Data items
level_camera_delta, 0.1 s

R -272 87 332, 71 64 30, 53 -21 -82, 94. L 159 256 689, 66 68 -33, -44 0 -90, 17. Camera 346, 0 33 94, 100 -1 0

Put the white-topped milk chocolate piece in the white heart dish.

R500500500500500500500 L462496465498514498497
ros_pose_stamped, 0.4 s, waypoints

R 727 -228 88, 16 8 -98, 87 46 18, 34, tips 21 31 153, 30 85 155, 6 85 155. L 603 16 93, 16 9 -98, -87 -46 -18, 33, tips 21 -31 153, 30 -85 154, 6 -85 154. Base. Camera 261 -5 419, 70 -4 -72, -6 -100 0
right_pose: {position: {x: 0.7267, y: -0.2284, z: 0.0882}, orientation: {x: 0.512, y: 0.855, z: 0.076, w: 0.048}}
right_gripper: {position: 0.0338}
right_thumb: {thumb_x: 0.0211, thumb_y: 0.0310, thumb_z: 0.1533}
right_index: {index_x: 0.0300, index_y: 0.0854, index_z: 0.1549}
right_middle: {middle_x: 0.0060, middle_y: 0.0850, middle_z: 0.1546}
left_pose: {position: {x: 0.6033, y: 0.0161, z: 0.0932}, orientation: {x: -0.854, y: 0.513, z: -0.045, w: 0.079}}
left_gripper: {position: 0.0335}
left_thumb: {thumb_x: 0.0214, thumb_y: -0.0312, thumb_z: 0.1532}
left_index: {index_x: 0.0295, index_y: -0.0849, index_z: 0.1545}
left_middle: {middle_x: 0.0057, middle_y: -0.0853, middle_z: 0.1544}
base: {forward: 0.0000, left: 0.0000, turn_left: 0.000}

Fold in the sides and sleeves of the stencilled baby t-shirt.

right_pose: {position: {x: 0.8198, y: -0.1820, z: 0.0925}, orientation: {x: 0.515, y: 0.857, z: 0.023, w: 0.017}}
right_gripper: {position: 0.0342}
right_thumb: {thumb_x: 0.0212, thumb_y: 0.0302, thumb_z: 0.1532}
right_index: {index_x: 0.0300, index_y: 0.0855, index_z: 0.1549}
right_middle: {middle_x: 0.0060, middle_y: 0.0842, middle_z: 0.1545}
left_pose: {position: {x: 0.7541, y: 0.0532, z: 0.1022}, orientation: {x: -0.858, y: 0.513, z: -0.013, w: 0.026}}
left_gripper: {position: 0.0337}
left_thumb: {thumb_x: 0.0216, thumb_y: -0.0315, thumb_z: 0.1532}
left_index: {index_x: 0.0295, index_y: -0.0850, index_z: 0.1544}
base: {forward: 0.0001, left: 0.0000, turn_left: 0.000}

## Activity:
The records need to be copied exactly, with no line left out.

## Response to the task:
level_camera_delta, 0.1 s

R -272 87 332, 71 64 30, 53 -21 -82, 94. L 159 256 689, 66 68 -33, -44 0 -90, 17. Camera 346, 0 33 94, 100 -1 0

Put the white-topped milk chocolate piece in the white heart dish.

R500500500500500500500 L462496465498514498497
ros_pose_stamped, 0.4 s, waypoints

R 727 -228 88, 16 8 -98, 87 46 18, 34, tips 21 31 153, 30 85 155, 6 85 155. L 603 16 93, 16 9 -98, -87 -46 -18, 33, tips 21 -31 153, 30 -85 154, 6 -85 154. Base. Camera 261 -5 419, 70 -4 -72, -6 -100 0
right_pose: {position: {x: 0.7267, y: -0.2284, z: 0.0882}, orientation: {x: 0.512, y: 0.855, z: 0.076, w: 0.048}}
right_gripper: {position: 0.0338}
right_thumb: {thumb_x: 0.0211, thumb_y: 0.0310, thumb_z: 0.1533}
right_index: {index_x: 0.0300, index_y: 0.0854, index_z: 0.1549}
right_middle: {middle_x: 0.0060, middle_y: 0.0850, middle_z: 0.1546}
left_pose: {position: {x: 0.6033, y: 0.0161, z: 0.0932}, orientation: {x: -0.854, y: 0.513, z: -0.045, w: 0.079}}
left_gripper: {position: 0.0335}
left_thumb: {thumb_x: 0.0214, thumb_y: -0.0312, thumb_z: 0.1532}
left_index: {index_x: 0.0295, index_y: -0.0849, index_z: 0.1545}
left_middle: {middle_x: 0.0057, middle_y: -0.0853, middle_z: 0.1544}
base: {forward: 0.0000, left: 0.0000, turn_left: 0.000}

Fold in the sides and sleeves of the stencilled baby t-shirt.

right_pose: {position: {x: 0.8198, y: -0.1820, z: 0.0925}, orientation: {x: 0.515, y: 0.857, z: 0.023, w: 0.017}}
right_gripper: {position: 0.0342}
right_thumb: {thumb_x: 0.0212, thumb_y: 0.0302, thumb_z: 0.1532}
right_index: {index_x: 0.0300, index_y: 0.0855, index_z: 0.1549}
right_middle: {middle_x: 0.0060, middle_y: 0.0842, middle_z: 0.1545}
left_pose: {position: {x: 0.7541, y: 0.0532, z: 0.1022}, orientation: {x: -0.858, y: 0.513, z: -0.013, w: 0.026}}
left_gripper: {position: 0.0337}
left_thumb: {thumb_x: 0.0216, thumb_y: -0.0315, thumb_z: 0.1532}
left_index: {index_x: 0.0295, index_y: -0.0850, index_z: 0.1544}
base: {forward: 0.0001, left: 0.0000, turn_left: 0.000}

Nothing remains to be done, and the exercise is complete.